AI-Oriented Gameplay Changes

Shared memory implementation for reinforcement learning agents. Supports external key inputs and game event monitoring. Allows a third-party application to connect to a DevilutionX instance, obtain the state of the game engine, and send key presses. Gives control over the player and game state monitoring.
Enabled line-buffered stdout (setlinebuf) for the AI agent to consume the log from the DevilutionX engine. When many DevilutionX instances are started in parallel, the log from the engine is extremely useful for identifying abnormal situations or even seeing the backtrace of a crash.
Added a headless mode option to start the game in non-windowed mode. Major mode for the AI training.
Added an option to launch the game directly into a specified dungeon level.
Enables deterministic level and player generation for reproducible training by setting a seed.
Added an option to remove all monsters from the dungeon level to ease the exploration training task.
Added an option to skip most animation ticks to accelerate training speed.
Added an option to disable monster auto-pursuit behavior when pressing a primary action button does not lead to the pursuit of a nearby monster.

Various Fixes

Fixed missing events in the main event loop when running in headless mode, which was causing the AI agent to get stuck after an event had been sent, but no reaction occurred.
Fixed access to graphics and audio objects in headless mode.
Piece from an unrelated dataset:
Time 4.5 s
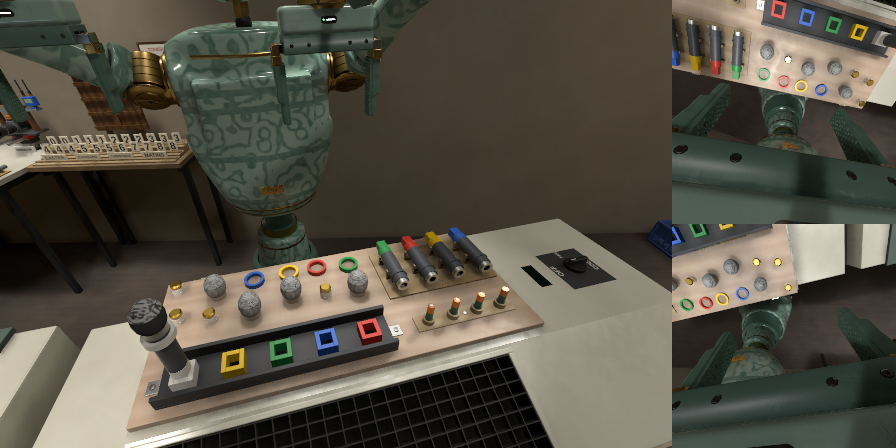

A few bugs were causing random crashes of the DevilutionX instance.

If DevilutionX project would benefit from adding an additional directory "ai/", with all the Python scripts responsible for reinforcement learning training and evaluation of an agent, I would be happy to upstream this part as well.

AJenbo · 2025-05-04T20:25:38Z

@NiteKat competition?

AJenbo · 2025-05-04T20:39:48Z

@rouming reading though your readme i would suggest making thing work coordinates relative to the player rather then absolute to the world. That makes it a lot closer to how a player interacts with the game. I'm also not sure why you expose the fully world at all time rater then just the currently visible tiles?
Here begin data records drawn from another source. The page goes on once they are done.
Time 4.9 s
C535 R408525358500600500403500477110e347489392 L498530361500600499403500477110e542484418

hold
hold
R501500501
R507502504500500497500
AJenbo · 2025-05-04T22:39:18Z

By the way do you know about --timedemo which disables frame limitation and only runs game ticks? Might be useful for speeding up training.
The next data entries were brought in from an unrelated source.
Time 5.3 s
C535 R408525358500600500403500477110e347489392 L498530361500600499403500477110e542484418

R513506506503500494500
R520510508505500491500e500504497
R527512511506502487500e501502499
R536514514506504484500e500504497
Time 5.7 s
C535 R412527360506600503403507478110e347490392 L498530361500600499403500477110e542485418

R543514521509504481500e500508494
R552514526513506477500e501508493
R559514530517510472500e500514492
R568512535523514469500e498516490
glebm · 2025-05-05T07:56:48Z

Source/utils/mapping.cpp

+struct entry_ptr;
+static struct entry_ptr *tail_entry;
+
+struct entry_ptr {


How is this meant to be used? AFAICT, it's a bunch of pointers in a memory-mapped file.

Is this to allow another application to get/set the values directly?

Why is this file memory-mapped? The things that are being pointed to don't change their address during execution.

Not quite. We place all static objects of interest in the ".shared" [section] (https://gcc.gnu.org/onlinedocs/gcc/Common-Variable-Attributes.html#index-section-variable-attribute). Everything else is handled by the linker. All we need to ensure is that all objects are properly aligned in the shared file and that there are no gaps between them. This is the only purpose of the entry_ptr structure: every static object is registered by a pointer in a singly linked list, allowing us to traverse all the registered static objects (these pointers) during early start and check that there are no gaps (padding) in between, which is the only purpose of the verify_no_padding() function.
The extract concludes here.